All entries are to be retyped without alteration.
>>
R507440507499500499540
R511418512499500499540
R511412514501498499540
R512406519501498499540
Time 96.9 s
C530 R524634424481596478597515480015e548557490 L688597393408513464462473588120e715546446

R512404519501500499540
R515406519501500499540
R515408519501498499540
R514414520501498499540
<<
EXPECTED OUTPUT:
R507440507499500499540
R511418512499500499540
R511412514501498499540
R512406519501498499540
Time 96.9 s
C530 R524634424481596478597515480015e548557490 L688597393408513464462473588120e715546446

R512404519501500499540
R515406519501500499540
R515408519501498499540
R514414520501498499540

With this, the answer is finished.